Prolog does not employ data types in the way usual in the common programming languages. We may rather speak about Prolog lexical elements instead of data types.

Atoms

The text constants are introduced by means of atoms. An atom is a sequence consisting of letters, numbers and underscores, which begins with a lower-case letter. Usually, if non-alphanumeric atom is needed, it is surrounded with apostrophes (e.g. '+' is an atom, + is an operator).

Numbers

Most Prolog implementations don't differentiate between integral and real numbers.

Variables

Variables are denoted by a string consisting of letters, numbers and underscore characters, and beginning with an upper-case letter. In the Prolog environment, a variable is not a container, which can be assigned to (unlike procedural programming languages). Its behaviour is closer to a pattern, which is increasingly specified by unification.

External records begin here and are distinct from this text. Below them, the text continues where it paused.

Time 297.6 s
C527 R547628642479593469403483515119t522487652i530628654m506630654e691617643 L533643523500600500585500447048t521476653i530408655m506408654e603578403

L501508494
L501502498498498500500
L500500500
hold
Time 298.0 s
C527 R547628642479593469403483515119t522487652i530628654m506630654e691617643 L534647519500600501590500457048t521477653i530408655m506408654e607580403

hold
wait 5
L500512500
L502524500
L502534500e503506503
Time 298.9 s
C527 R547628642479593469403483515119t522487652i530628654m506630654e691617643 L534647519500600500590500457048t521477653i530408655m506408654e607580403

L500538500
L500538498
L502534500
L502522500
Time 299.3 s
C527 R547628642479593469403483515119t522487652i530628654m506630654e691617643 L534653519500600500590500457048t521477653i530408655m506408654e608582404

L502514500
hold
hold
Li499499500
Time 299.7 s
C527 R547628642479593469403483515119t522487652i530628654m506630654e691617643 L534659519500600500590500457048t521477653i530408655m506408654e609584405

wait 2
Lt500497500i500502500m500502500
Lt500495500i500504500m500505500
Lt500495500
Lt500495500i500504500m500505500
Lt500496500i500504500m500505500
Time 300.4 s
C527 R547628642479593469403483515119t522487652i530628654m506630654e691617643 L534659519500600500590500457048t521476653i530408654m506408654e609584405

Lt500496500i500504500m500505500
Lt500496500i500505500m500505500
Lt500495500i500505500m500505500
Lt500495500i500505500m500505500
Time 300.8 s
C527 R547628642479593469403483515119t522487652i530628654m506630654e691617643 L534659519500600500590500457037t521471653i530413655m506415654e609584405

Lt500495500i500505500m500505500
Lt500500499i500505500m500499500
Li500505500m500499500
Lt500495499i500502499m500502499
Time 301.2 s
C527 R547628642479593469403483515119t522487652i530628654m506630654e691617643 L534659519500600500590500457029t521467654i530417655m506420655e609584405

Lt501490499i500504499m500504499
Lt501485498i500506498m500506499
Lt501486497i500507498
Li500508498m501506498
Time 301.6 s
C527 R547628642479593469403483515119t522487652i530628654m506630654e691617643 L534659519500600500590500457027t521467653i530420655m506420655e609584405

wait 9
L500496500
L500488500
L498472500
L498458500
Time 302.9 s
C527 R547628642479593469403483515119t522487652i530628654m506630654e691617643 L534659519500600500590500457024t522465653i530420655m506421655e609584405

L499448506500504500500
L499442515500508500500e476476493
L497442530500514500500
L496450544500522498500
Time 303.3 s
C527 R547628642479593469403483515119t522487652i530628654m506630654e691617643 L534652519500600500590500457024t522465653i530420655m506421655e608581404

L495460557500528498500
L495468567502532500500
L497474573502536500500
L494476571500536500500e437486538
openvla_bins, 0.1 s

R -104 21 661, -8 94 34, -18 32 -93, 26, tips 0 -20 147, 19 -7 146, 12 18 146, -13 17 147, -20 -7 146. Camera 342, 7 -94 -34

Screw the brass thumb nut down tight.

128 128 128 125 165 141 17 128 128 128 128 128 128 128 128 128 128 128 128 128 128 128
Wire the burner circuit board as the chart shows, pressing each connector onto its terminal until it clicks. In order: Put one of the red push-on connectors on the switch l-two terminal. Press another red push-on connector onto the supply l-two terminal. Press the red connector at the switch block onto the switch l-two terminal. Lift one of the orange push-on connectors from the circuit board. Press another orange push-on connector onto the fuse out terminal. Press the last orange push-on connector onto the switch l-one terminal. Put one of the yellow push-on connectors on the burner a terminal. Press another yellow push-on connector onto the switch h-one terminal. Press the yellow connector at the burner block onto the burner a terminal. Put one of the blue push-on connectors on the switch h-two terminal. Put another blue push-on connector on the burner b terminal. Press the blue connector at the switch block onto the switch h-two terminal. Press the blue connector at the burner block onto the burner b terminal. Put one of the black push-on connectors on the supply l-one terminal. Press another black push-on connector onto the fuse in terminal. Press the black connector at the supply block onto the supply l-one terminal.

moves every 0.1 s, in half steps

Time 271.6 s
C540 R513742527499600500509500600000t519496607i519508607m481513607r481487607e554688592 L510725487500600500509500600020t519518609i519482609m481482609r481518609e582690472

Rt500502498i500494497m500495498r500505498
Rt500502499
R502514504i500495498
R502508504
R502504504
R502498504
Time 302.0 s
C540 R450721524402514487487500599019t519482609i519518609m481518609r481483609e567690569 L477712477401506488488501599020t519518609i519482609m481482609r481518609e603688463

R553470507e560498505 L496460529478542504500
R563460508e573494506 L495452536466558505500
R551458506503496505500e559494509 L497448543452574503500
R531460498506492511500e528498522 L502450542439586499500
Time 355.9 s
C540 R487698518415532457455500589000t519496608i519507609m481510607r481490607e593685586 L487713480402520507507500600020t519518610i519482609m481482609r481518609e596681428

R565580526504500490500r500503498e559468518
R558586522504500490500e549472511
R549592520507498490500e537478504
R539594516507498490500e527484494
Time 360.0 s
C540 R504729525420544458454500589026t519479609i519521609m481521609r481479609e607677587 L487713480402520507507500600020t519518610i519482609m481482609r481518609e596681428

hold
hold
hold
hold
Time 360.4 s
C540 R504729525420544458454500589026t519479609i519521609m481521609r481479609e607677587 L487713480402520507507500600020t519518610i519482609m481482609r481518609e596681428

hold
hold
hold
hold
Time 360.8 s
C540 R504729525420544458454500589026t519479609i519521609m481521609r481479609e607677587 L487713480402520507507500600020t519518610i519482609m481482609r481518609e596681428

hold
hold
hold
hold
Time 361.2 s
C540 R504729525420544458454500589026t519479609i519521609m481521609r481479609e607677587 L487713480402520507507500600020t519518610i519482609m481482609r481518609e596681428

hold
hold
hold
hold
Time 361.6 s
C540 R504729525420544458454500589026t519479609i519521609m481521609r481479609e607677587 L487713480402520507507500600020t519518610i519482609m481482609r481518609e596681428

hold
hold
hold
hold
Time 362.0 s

The so called anonymous variable is written as a single underscore (_).

Terms

Terms are the only way Prolog can represent complex data. A term consists of a head, also called functor (which must be an atom) and parameters (unrestricted types). The number of parameters, so called arity of term, is significiant. A term is identified by its head and arity, usually written as functor/arity.

Lists

A list isn't a standalone data type, because it is defined by a recursive construction (using term '.'/2):

  1. atom [] is an empty list
  2. if T is a list and H is an element, then the term '.'(H, T) is a list.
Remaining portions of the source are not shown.